The new administration and prominent officials have already expressed interest in actively participating in frameworks intended to restrain China’s burgeoning power, such as the Quad and the CPTPP. If South Korea followed through, its geopolitical standing in the region would rise to the level of Japan, India, and Australia. It would require, however, an enlargement of the scope of its economic and military activities. The South Korean government may even consider deploying its military beyond the waters around the Korean Peninsula and project power into the East China Sea, the South China Sea, and throughout the Indo-Pacific region.
This second approach represents a pathway for South Korea to become a “regional power.” Judging from initial comments and actions taken by the Yoon administration, there is a strong possibility that this will be the strategy eventually adopted.
South Korea as a “Global Power”?
A third approach that the new administration could pursue would be even more ambitious, positioning South Korea as a “global great power.”
Seoul’s contributions to managing the Ukraine crisis will function as the gauge for whether this approach gains salience in years to come. Near the end of the Moon administration, Seoul was in step with other Western countries in sanctioning Russia and accepting refugees from Ukraine. However, the previous administration did not show any willingness to become more involved. The relative lack of South Korean public interest in events in Europe, which is far removed from the Korean Peninsula, likely played a role in this more passive approach to Ukraine.
Nevertheless, if South Korea is to become a truly trusted and influential country, active involvement will be necessary.

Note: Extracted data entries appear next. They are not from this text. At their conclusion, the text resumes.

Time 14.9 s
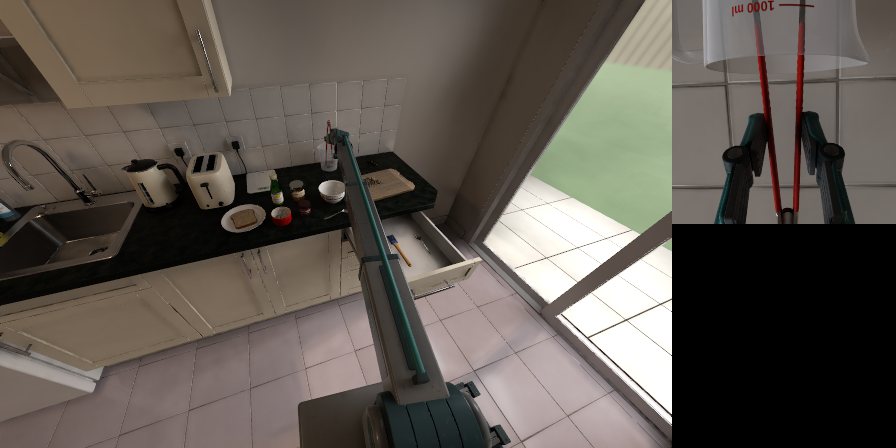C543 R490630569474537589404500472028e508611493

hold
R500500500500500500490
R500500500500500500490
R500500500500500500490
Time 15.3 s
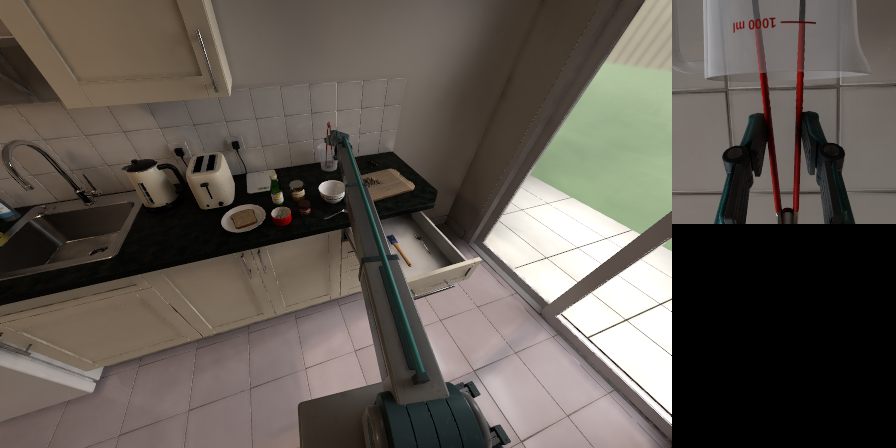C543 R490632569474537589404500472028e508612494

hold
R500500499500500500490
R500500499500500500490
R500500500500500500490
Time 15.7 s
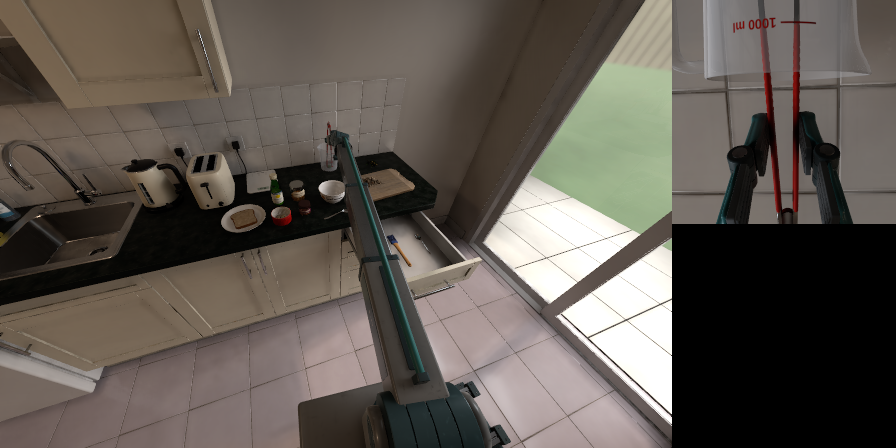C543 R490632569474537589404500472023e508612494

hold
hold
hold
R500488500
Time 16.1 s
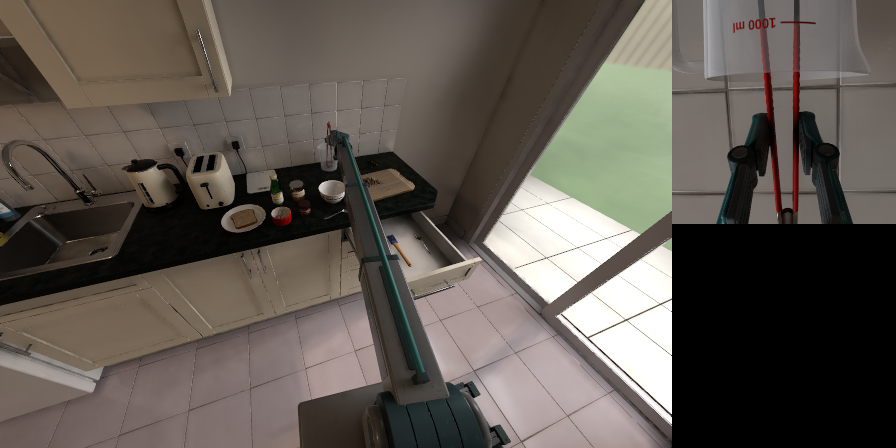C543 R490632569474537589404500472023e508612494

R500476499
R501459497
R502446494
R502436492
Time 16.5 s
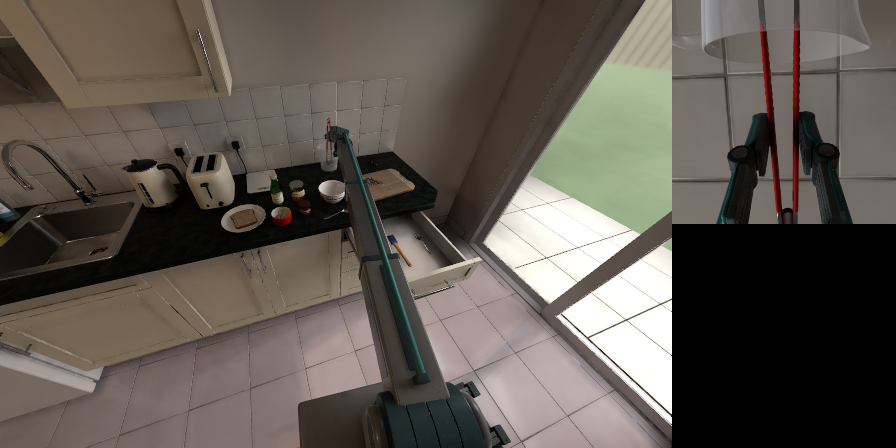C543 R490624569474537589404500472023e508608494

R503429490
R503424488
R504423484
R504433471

For example, if Seoul were to provide robust military assistance to Ukraine—which Japan and many other countries have failed to do—international appreciation for its contributions could quickly raise South Korea’s status, placing it alongside the G7 nations.
In South Korea, where the Korean War has not legally ended and is frozen in place by an armistice, public opinion toward overseas military dispatch is relatively permissive. As one administration insider noted, “through political leadership, public sentiments can be molded” to gain support for a more proactive agenda. It is interesting that such ambition is emanating from the new administration.

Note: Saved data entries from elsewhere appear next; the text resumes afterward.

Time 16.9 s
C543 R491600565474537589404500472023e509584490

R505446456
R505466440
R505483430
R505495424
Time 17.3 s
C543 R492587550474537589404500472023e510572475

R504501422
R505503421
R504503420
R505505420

These three approaches represent different options that Seoul could select as the new government rethinks South Korea’s orientation to regional and global geopolitics. While enhancing the country’s international prestige might be desirable, the question still remains as to whether the Yoon administration and the South Korean people are prepared to assume greater international burdens and take greater risks. Observers should remain attentive to how the new administration and influential insiders forge a new approach—and potentially even a new South Korean international identity.